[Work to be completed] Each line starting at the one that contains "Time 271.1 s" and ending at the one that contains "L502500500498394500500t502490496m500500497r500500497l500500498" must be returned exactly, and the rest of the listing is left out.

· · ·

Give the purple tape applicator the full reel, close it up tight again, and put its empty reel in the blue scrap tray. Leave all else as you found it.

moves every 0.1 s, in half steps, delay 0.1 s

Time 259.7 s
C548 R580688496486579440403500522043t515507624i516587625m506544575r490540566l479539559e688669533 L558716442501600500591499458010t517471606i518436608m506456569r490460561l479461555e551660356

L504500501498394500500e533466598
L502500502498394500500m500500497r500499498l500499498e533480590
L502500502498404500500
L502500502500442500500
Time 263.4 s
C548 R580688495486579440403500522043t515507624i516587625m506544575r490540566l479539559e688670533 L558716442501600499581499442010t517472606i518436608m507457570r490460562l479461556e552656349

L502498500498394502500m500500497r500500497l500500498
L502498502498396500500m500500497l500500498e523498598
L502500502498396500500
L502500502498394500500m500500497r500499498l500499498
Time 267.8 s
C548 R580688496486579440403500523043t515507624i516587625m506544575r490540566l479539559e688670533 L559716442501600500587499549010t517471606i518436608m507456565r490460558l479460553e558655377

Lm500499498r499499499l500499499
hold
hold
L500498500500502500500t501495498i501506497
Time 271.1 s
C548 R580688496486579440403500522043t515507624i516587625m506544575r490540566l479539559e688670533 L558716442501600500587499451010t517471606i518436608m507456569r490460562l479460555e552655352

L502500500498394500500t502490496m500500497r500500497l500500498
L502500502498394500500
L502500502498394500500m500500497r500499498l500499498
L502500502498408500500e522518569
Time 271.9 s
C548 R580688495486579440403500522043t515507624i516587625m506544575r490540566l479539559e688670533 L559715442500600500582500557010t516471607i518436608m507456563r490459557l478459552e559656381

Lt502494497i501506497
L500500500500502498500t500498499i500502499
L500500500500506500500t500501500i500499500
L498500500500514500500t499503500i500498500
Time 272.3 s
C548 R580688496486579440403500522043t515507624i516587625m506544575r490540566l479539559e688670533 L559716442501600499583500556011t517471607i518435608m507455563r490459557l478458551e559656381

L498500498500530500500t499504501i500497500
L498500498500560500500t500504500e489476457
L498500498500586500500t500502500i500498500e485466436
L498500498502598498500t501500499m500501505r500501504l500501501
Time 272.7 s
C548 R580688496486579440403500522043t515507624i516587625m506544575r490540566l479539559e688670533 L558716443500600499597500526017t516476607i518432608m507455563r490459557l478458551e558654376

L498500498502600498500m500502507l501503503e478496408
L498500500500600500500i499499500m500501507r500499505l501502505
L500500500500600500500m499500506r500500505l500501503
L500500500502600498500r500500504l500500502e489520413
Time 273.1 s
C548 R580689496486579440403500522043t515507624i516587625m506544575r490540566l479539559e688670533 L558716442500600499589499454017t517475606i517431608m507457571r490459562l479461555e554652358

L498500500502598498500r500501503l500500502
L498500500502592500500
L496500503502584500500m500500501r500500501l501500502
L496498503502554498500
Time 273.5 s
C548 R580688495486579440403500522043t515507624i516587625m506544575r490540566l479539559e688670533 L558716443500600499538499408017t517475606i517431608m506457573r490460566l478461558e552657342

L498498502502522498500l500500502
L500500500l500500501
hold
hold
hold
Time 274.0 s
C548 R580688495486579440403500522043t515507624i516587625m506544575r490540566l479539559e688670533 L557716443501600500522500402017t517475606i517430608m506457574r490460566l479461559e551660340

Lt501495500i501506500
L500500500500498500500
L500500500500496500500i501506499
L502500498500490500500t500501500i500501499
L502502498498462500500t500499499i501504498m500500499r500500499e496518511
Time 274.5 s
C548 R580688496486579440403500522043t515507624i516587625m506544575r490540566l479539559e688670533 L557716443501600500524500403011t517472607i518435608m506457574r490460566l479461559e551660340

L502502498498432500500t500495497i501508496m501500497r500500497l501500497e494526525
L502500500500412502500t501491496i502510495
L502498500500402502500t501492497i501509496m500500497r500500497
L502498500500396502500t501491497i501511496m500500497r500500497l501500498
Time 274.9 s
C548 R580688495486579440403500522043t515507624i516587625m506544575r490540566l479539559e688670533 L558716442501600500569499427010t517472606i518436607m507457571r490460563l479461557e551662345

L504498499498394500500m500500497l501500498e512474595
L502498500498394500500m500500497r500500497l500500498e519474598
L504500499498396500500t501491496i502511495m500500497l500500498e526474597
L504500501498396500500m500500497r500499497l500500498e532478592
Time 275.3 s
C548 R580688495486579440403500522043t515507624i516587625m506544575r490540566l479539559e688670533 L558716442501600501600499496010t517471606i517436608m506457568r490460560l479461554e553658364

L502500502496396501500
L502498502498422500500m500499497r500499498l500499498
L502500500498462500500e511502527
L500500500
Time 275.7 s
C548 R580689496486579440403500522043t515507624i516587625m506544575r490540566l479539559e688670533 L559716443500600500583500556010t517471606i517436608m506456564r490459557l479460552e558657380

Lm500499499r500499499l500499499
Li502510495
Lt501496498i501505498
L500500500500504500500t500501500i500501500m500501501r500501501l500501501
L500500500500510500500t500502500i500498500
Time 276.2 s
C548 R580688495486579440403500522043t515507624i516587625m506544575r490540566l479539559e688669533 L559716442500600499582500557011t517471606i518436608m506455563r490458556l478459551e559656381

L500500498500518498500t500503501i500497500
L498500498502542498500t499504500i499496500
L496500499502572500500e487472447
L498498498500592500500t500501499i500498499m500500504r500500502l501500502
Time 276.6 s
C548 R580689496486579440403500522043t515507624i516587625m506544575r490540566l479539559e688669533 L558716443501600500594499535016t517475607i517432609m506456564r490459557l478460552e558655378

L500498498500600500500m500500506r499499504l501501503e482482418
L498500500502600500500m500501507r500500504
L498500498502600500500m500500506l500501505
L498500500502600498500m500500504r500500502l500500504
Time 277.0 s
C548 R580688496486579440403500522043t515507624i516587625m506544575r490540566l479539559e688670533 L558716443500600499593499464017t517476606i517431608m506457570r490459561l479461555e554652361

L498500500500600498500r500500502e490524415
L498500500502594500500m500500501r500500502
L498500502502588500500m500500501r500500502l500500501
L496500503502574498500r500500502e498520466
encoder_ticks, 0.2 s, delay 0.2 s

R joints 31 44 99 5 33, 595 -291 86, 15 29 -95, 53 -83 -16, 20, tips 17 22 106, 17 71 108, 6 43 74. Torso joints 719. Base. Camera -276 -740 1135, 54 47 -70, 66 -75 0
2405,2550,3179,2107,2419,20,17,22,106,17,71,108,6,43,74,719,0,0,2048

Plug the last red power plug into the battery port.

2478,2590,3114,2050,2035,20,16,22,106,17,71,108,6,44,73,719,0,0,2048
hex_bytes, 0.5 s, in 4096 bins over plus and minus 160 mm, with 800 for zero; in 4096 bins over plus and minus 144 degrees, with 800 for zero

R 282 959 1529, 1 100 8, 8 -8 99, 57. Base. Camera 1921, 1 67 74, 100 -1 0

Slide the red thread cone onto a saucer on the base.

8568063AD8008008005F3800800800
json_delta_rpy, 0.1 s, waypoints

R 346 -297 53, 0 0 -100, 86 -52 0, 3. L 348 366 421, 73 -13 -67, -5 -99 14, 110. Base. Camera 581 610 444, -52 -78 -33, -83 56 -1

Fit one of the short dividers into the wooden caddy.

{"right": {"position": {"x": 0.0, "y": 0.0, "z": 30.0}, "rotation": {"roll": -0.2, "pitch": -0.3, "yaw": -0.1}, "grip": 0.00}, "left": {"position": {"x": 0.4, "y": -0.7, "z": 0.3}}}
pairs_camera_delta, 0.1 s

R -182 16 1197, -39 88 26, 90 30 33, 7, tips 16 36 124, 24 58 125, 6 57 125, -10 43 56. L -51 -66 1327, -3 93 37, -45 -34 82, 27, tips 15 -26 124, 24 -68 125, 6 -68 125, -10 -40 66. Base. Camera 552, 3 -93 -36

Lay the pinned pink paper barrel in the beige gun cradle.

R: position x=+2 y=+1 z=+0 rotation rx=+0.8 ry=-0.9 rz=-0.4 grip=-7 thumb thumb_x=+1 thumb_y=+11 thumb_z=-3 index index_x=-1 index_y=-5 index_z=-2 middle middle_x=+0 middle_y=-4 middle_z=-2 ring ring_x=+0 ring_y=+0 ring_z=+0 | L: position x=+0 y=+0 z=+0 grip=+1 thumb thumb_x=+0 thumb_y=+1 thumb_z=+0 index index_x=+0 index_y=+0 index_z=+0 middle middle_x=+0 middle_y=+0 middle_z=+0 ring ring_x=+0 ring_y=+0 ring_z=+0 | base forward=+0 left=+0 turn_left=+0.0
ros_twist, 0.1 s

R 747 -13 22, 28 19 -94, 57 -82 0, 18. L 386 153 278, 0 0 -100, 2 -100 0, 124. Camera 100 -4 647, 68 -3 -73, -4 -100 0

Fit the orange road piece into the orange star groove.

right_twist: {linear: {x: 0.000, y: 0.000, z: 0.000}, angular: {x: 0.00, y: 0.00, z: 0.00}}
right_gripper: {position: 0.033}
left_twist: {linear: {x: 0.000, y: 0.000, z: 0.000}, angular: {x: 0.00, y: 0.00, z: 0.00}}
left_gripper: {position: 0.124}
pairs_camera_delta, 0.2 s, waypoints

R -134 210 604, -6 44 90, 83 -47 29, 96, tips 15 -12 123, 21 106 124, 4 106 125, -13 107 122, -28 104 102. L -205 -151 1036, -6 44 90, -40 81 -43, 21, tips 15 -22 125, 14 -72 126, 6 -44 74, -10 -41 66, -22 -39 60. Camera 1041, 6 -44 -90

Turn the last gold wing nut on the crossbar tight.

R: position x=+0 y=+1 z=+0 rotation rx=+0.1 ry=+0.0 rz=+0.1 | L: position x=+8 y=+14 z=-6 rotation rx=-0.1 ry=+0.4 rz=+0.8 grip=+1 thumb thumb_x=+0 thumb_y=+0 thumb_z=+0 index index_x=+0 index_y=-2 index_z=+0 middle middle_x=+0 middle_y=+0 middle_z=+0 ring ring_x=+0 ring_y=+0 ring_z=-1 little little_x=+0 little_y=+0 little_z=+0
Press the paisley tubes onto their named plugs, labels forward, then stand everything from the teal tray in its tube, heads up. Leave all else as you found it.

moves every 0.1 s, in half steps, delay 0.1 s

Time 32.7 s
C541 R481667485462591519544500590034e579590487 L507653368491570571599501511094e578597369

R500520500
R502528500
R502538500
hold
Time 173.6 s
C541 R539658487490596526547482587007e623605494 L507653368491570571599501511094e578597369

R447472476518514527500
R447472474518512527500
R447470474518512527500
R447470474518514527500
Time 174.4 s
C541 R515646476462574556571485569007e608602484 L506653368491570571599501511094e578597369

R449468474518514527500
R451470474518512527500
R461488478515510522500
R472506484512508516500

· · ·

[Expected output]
Time 271.1 s
C548 R580688496486579440403500522043t515507624i516587625m506544575r490540566l479539559e688670533 L558716442501600500587499451010t517471606i518436608m507456569r490460562l479460555e552655352

L502500500498394500500t502490496m500500497r500500497l500500498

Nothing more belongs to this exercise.